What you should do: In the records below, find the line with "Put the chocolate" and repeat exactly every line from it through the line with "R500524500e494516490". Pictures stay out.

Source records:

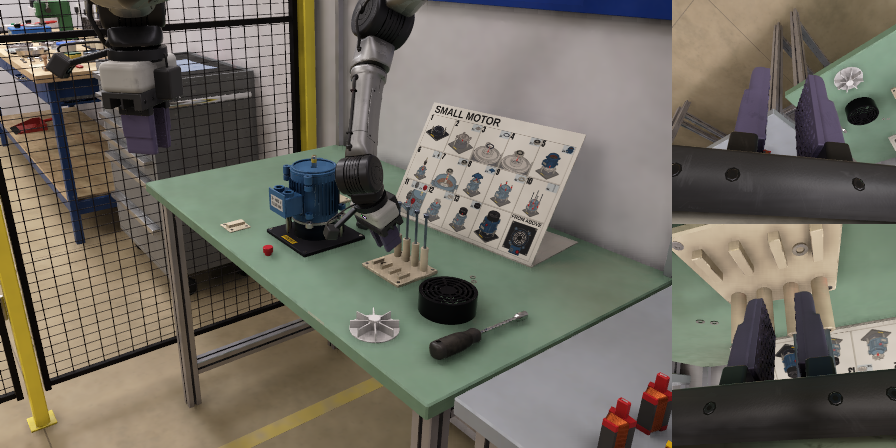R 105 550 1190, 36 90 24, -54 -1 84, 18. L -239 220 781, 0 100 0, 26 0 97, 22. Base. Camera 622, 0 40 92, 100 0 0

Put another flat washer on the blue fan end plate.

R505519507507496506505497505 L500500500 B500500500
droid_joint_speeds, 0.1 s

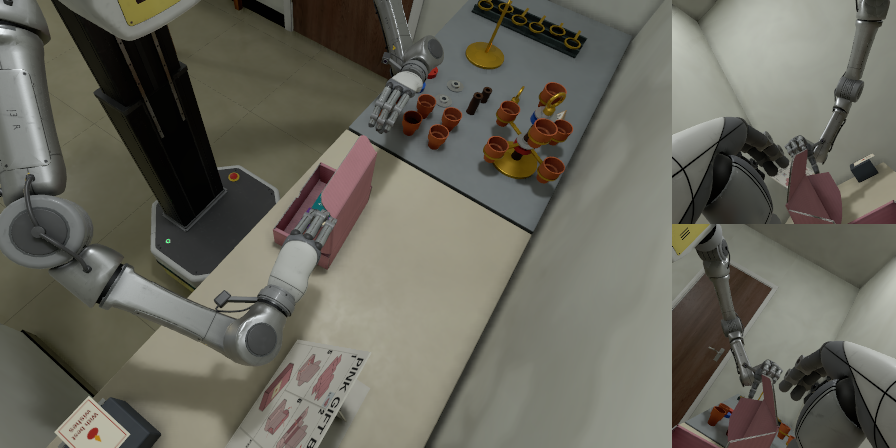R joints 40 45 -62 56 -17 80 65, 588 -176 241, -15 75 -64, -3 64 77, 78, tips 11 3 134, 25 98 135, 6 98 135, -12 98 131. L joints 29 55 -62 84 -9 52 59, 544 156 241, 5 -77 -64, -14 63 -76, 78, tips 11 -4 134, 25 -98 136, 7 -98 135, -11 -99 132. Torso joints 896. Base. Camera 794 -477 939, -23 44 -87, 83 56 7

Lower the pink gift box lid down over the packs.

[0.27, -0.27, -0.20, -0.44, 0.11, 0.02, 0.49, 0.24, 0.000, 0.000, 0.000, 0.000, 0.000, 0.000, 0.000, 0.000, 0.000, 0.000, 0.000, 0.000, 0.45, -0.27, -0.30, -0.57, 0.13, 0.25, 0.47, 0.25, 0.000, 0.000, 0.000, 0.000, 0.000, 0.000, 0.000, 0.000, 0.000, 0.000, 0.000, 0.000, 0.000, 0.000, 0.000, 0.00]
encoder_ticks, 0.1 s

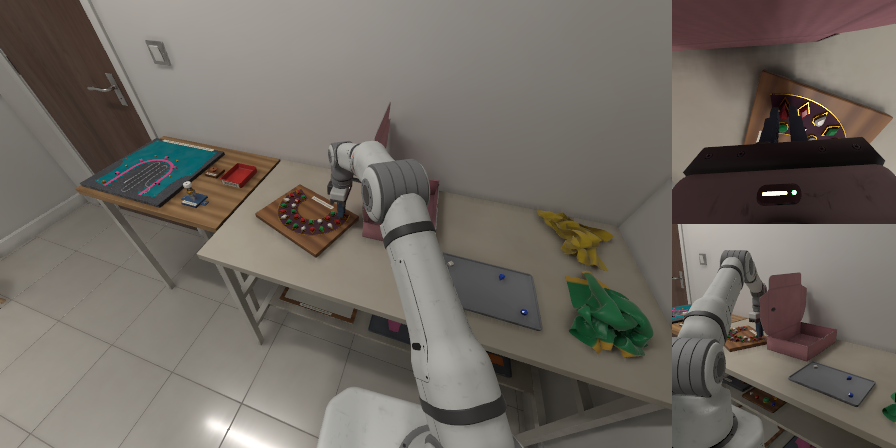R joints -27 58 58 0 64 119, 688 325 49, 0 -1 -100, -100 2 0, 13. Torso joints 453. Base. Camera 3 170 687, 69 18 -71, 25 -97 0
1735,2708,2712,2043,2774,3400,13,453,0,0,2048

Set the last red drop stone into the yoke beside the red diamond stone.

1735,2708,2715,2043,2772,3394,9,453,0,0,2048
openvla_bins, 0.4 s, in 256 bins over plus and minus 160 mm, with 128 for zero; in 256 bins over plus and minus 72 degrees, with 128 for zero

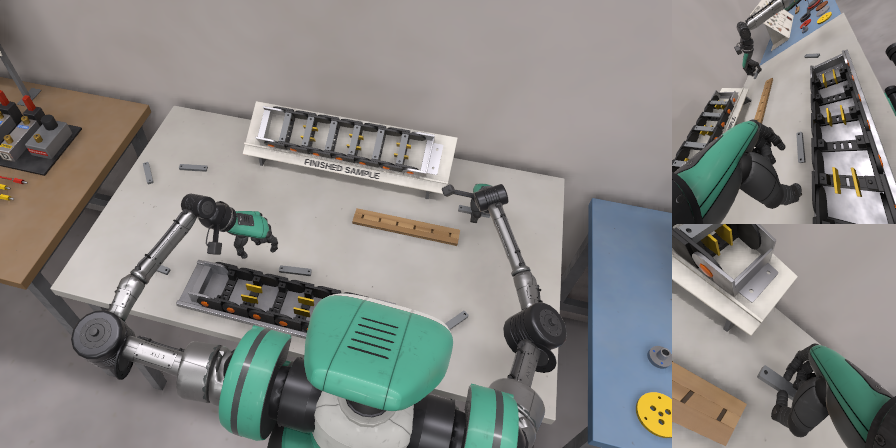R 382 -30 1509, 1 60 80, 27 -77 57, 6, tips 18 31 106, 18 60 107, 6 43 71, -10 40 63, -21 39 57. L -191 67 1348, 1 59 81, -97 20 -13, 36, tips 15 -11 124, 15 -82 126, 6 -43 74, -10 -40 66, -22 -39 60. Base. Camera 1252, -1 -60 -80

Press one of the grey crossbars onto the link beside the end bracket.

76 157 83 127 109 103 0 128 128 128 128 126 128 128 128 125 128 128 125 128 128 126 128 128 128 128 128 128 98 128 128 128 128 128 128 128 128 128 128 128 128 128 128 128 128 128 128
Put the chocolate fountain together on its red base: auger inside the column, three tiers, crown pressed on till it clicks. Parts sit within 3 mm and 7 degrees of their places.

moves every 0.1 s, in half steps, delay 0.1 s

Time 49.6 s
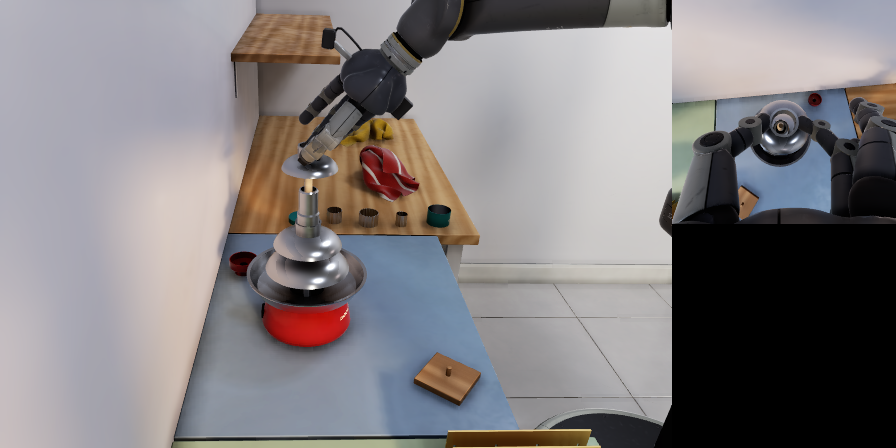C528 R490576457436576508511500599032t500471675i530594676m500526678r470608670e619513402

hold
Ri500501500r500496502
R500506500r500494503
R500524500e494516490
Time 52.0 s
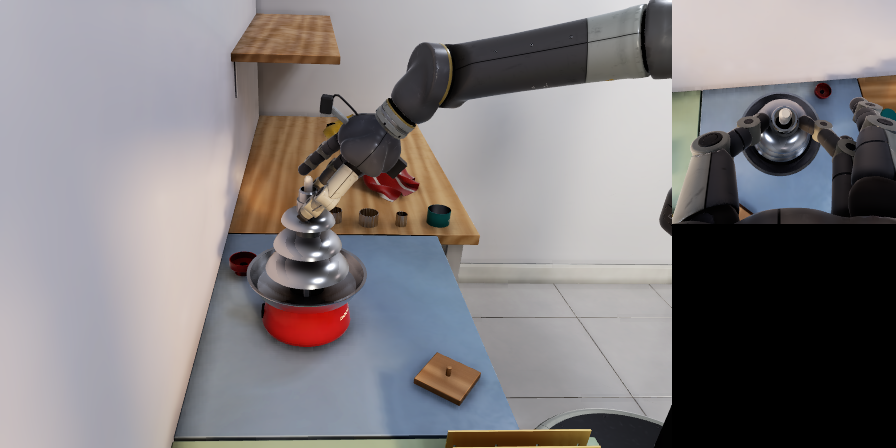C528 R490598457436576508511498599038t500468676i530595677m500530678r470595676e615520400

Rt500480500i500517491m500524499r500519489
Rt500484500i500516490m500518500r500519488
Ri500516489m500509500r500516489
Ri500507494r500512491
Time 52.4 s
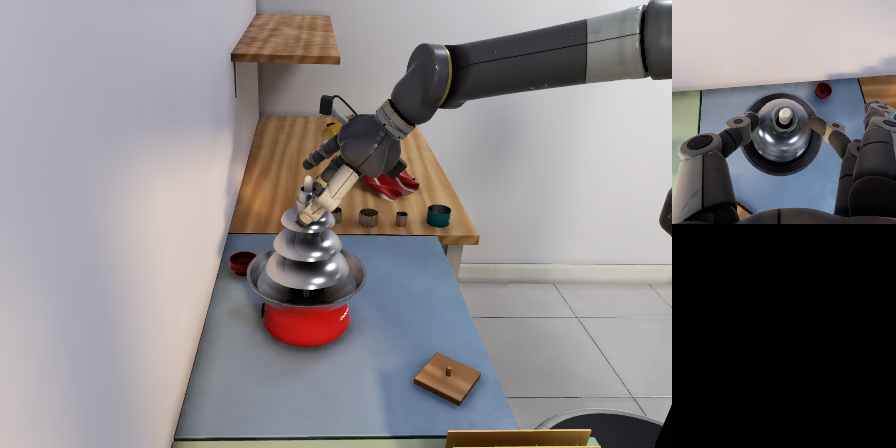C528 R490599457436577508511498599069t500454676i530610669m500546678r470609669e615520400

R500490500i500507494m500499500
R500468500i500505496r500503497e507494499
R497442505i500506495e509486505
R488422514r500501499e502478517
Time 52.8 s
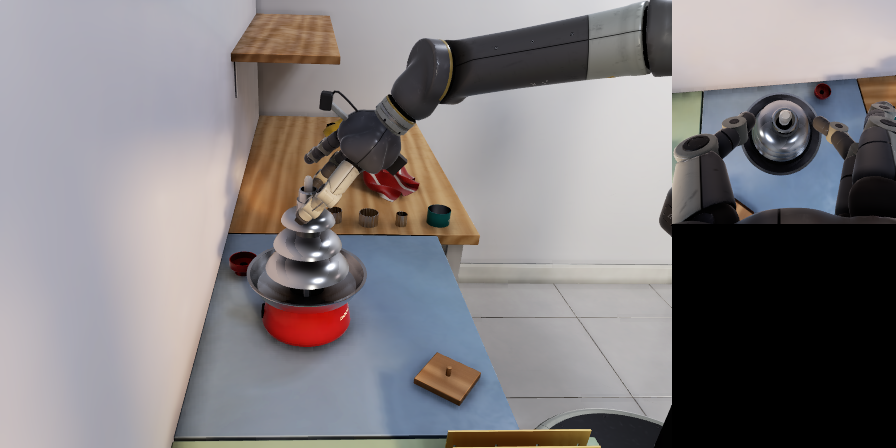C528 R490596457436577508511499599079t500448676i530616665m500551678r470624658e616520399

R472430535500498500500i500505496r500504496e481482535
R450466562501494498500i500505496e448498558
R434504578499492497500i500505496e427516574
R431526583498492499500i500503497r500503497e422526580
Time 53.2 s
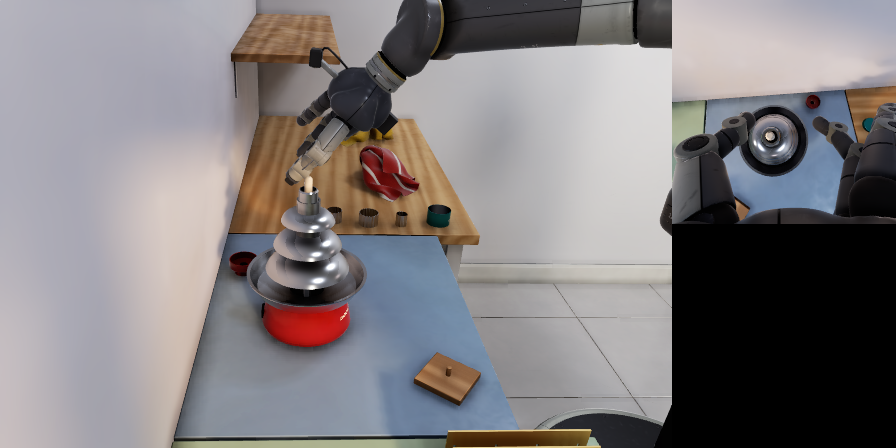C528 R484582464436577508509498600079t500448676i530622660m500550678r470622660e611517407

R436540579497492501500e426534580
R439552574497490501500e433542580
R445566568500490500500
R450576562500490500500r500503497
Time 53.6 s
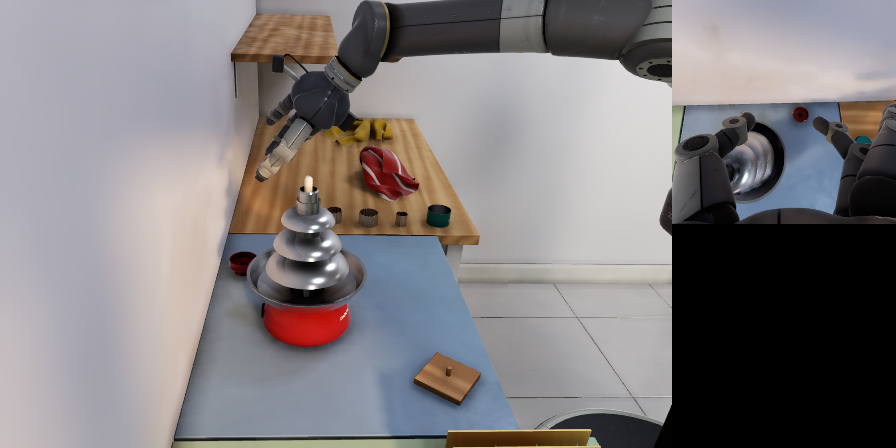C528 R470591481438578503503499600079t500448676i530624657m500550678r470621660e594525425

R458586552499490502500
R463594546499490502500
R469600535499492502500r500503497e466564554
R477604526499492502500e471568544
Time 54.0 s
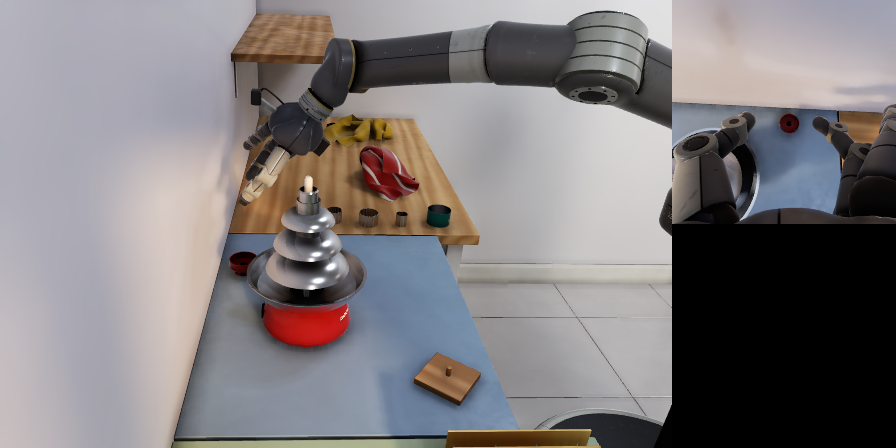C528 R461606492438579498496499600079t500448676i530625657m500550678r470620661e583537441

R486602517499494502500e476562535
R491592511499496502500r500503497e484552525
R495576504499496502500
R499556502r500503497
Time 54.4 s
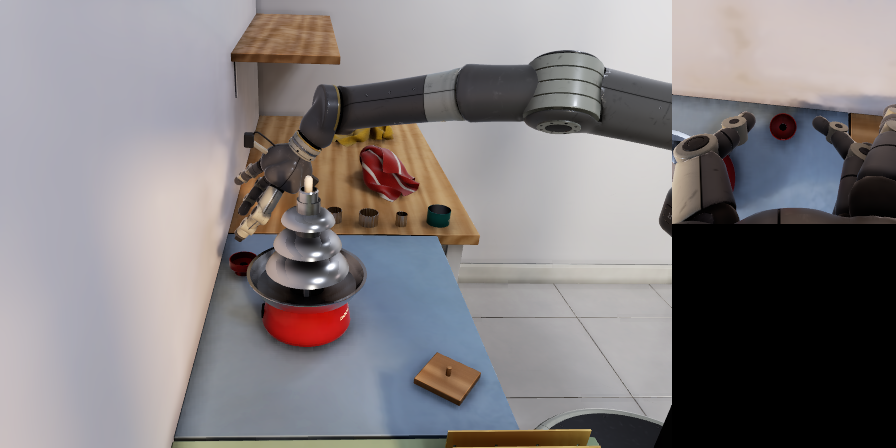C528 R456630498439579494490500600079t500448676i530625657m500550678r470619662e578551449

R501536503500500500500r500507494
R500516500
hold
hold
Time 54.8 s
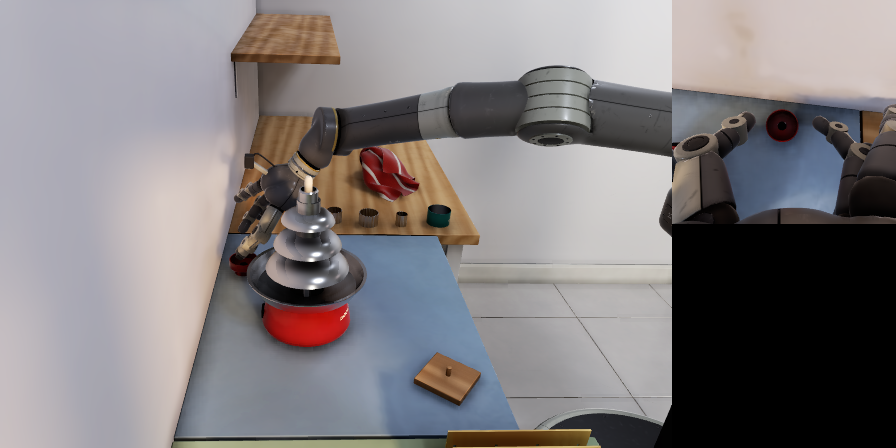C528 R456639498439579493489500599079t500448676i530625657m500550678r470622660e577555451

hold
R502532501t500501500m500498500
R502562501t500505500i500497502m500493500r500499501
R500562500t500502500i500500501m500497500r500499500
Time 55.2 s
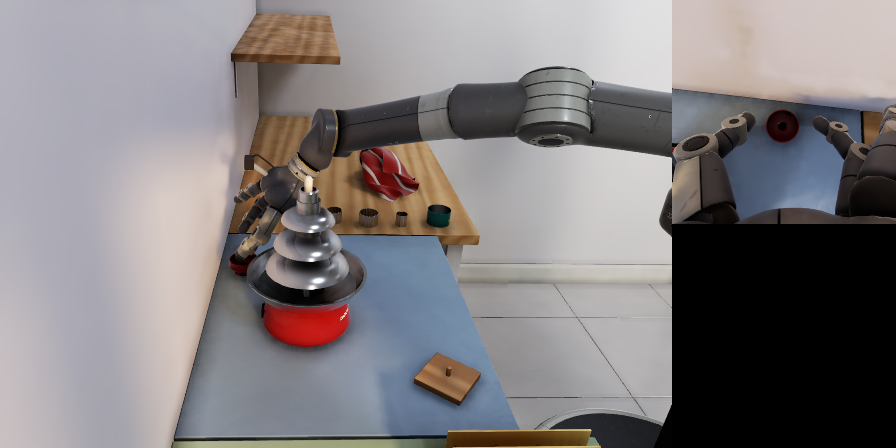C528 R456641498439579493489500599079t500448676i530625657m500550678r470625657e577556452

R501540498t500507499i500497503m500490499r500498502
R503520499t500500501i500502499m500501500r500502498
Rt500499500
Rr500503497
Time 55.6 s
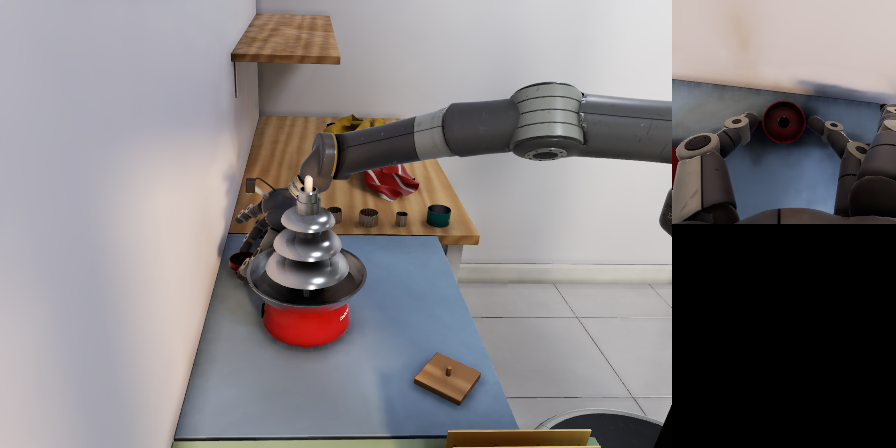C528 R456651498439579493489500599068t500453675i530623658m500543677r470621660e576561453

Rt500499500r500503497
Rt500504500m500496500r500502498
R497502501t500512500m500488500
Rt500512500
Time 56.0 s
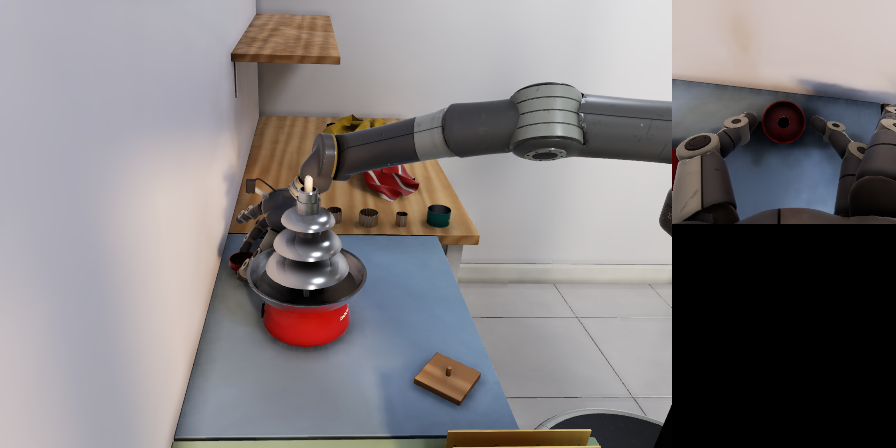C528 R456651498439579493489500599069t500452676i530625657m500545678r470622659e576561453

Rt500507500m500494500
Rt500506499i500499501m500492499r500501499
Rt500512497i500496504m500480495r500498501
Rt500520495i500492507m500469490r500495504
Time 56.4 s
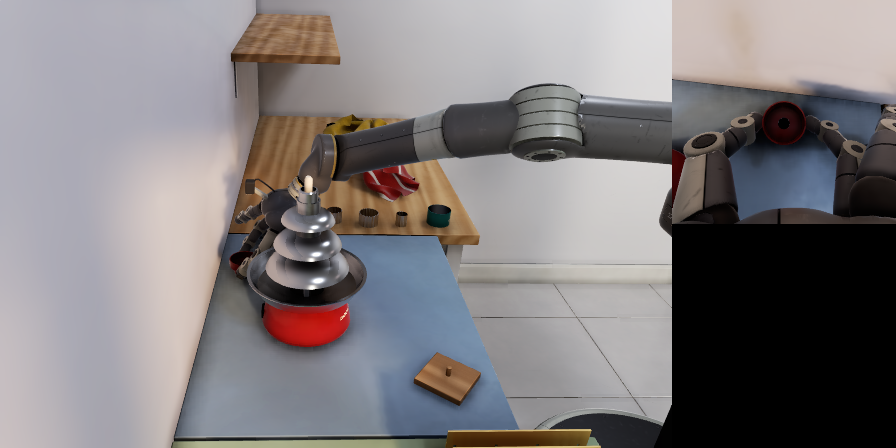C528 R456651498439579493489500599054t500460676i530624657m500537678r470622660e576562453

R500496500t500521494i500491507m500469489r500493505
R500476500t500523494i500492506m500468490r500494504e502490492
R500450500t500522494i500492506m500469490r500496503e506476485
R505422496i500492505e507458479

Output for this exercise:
Put the chocolate fountain together on its red base: auger inside the column, three tiers, crown pressed on till it clicks. Parts sit within 3 mm and 7 degrees of their places.

moves every 0.1 s, in half steps, delay 0.1 s

Time 49.6 s
C528 R490576457436576508511500599032t500471675i530594676m500526678r470608670e619513402

hold
Ri500501500r500496502
R500506500r500494503
R500524500e494516490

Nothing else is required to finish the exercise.